On Fri, Feb 6, 2015 at 12:53 PM, John Scalia <jayknowsunix@gmail.com> wrote:
Hi all,
We have a python script called by cron on an hourly basis to back up our production database. Currently, the script invokes pg_dump and takes more than hour to complete. Hence the script looks to see if it's already running and exits if so. I want to change the script so it uses pg_basebackup instead since that's so much faster.
My problem is, however, that while I'd like to just have it build a tarball, maybe compressed, I can't use a "-X s" option for the wal segments. I think I understand why I can't use the streaming option with a "-Ft" specified. I'm just concerned about the docs saying that the backup may have problems with fetch as a wal segment may have expired. Manually testing is showing that the Db needs about 11 minutes to backup with pg_basebackup, and our wal_keep_segments setting is 6. This said, an hour's worth of wal segments should be available, but the six that were there at the beginning of the backup are not the same six there at the end. I don't think this is really a problem, but I'd like to get it confirmed. Wouldn't the backup actually have to take more than hour for this to be an issue?
Thanks in advance,
Jay
--
Sent via pgsql-admin mailing list (pgsql-admin@postgresql.org)
To make changes to your subscription:
http://www.postgresql.org/mailpref/pgsql-admin
On Fri, Feb 6, 2015 at 4:53 PM, John Scalia <jayknowsunix@gmail.com> wrote:
We have a python script called by cron on an hourly basis to back up our production database. Currently, the script invokes pg_dump and takes more than hour to complete. Hence the script looks to see if it's already running and exits if so. I want to change the script so it uses pg_basebackup instead since that's so much faster.
Have you considered using incremental backup (continuous archiving) instead of a such small backup window?
See [1]
See [1]
My problem is, however, that while I'd like to just have it build a tarball, maybe compressed, I can't use a "-X s" option for the wal segments. I think I understand why I can't use the streaming option with a "-Ft" specified. I'm just concerned about the docs saying that the backup may have problems with fetch as a wal segment may have expired. Manually testing is showing that the Db needs about 11 minutes to backup with pg_basebackup, and our wal_keep_segments setting is 6. This said, an hour's worth of wal segments should be available, but the six that were there at the beginning of the backup are not the same six there at the end. I don't think this is really a problem, but I'd like to get it confirmed. Wouldn't the backup actually have to take more than hour for this to be an issue?
If you use archiving [1], you don't need to worry about saving the segments withing the backup, just let it be done through archive_command. Isn't that an option for you? If don't, why?
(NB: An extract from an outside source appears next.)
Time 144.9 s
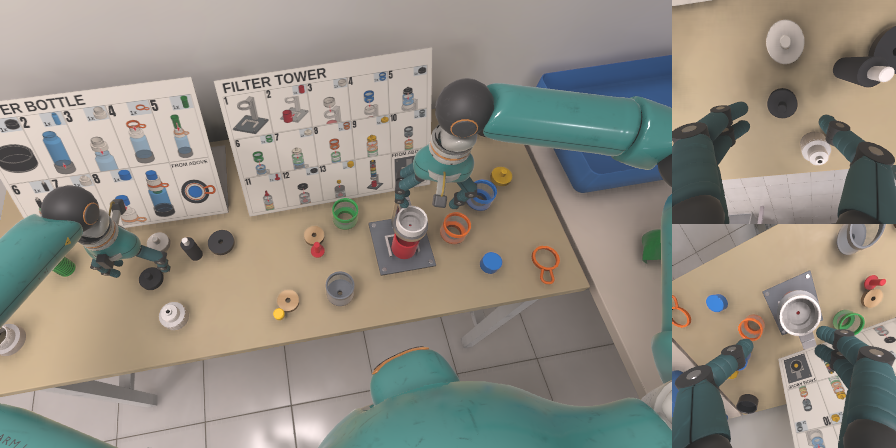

[1] http://www.postgresql.org/docs/current/static/continuous-archiving.html
Best regards,
--
Matheus de Oliveira
Analista de Banco de Dados
Dextra Sistemas - MPS.Br nível F!
www.dextra.com.br/postgres
Analista de Banco de Dados
Dextra Sistemas - MPS.Br nível F!
www.dextra.com.br/postgres
On 2/6/2015 2:19 PM, Mathis, Jason wrote:
Yes, the script runs as postgres and I placed an entry in the pg_hba.conf file for postgres with replication. The problem I've hit is that when you specify "-Ft" to pg_basebackup to make a tarball, it will error if you also specify "-X s". I think that's because the "-X s" specifies that it spawns another process to stream the transaction log in parallel. You can't really write a single tar file with multiple processes.Why can't you stream?Did you read "The connection must be made with a superuser or a user having REPLICATION permissions (see Section 20.2), and pg_hba.conf must explicitly permit the replication connection. The server must also be configured with max_wal_senders set high enough to leave at least one session available for the backup."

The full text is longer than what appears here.